Untuk menjamin harta kita halal atau haram, Syariah Islam telah menetapkan rukun dan syarat yang menyebabkan harta yang dipertukarkan menjadi sah secara syar’i, sehingga halal untuk dimiliki dan dipergunakan, baik untuk dimakan, diolah atau dikelola dengan cara apa saja yang disahkan oleh syariah. Jika rukun dan syarat jual beli tidak sesuai dengan ketentuan syariah, maka harta tersebut tidak sah (haram) dimiliki dan/atau dikelola.

Rukun Jual Beli

Rukun aqad adalah (1) dua pihak yang berakad (al aqidaan), (2) obyek akad (al-mahal al aqd), dan (3) redaksi akad atau ijab qabul (ash-shighaat).

Syarat-syarat Jual Beli

Syarat-syarat jual beli yang ditetapkan oleh Syariah Islam adalah sebagai berikut :

1. Syarat-syarat ‘Aqid (Pihak yang Berakad)

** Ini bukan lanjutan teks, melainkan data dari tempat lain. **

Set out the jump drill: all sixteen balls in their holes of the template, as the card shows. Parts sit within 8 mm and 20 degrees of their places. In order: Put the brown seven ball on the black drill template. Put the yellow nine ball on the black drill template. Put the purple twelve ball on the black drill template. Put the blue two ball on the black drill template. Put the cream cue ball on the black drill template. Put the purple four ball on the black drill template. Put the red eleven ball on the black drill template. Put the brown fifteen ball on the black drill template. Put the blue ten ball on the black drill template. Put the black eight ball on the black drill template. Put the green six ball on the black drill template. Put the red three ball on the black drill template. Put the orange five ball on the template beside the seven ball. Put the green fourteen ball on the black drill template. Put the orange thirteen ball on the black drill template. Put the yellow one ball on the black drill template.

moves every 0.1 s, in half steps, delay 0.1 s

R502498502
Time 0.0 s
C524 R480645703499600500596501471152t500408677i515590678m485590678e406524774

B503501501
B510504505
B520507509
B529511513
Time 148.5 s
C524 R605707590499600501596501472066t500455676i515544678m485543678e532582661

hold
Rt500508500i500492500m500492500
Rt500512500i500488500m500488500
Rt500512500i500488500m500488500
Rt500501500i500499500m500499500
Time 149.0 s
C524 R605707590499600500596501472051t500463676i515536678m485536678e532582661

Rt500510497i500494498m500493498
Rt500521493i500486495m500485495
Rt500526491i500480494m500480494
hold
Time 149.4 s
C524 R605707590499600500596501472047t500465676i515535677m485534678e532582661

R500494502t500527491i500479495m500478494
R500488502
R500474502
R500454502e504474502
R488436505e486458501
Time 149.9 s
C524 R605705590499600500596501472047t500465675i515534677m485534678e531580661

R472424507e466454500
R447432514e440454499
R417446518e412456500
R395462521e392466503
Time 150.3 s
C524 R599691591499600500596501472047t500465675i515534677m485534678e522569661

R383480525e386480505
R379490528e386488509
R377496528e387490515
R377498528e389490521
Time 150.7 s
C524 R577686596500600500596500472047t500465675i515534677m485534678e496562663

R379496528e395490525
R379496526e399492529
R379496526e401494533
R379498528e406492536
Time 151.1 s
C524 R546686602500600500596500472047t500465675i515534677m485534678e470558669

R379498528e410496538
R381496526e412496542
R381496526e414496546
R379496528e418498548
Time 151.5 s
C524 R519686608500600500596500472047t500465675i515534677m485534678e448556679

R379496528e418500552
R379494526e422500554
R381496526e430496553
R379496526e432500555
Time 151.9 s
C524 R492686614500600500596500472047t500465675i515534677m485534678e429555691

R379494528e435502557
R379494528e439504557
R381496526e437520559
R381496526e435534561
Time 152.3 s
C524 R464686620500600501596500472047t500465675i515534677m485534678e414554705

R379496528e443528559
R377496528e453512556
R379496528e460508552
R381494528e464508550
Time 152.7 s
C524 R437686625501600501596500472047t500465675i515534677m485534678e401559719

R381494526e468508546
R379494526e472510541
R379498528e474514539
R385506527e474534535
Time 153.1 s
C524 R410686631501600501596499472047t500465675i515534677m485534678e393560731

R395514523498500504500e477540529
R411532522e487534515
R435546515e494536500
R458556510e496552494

Al ‘Aqid (pihak yang berakad) disyaratkan harus orang yang berakal dan mumayyiz (bisa membedakan). Karena itu, akad yang dilakukan orang gila dan anak kecil yang belum mumayyiz tidak sah. Sah tidaknya akad yang dilakukan oleh anak kecil yang mumayyiz tergantung pada izin orang tuanya atau orang yang bertanggung jawab terhadapnya, jika ada izin maka akadnya sah, jika tidak, maka akadnya tidak sah.

2. Syarat-syarat Obyek Akad (al ma’qud ‘alayhi)

Obyak akad (al ma’qud ‘alayhi) harus memenuhi enam syarat, yaitu :

* Zatnya harus suci dan halal
* Dapat dimanfaatkan
* Kepemilikan ‘aqid terhadap barang tersebut
* Kemampuan untuk menyerahterimakan barang yang dijual
* Pengetahuan tentang barang harus jelas, baik fisik, spesifikasi maupun harganya
* Keberadaan barang yang dibeli harus dapat diserahterimakan

Itulah rukun dan syarat yang wajib diperhatikan oleh kaum muslimin saat melakukan aktivitas jual beli, agar implikasinya dan hasilnya menjadi sah, sehingga harta yang dimakan, dimanfaatkan dan dikelola menjadi harta yang halal. Dengan demikian kita dapat menikmati hidup yang penuh dengan keberkahan dari Allah SWT.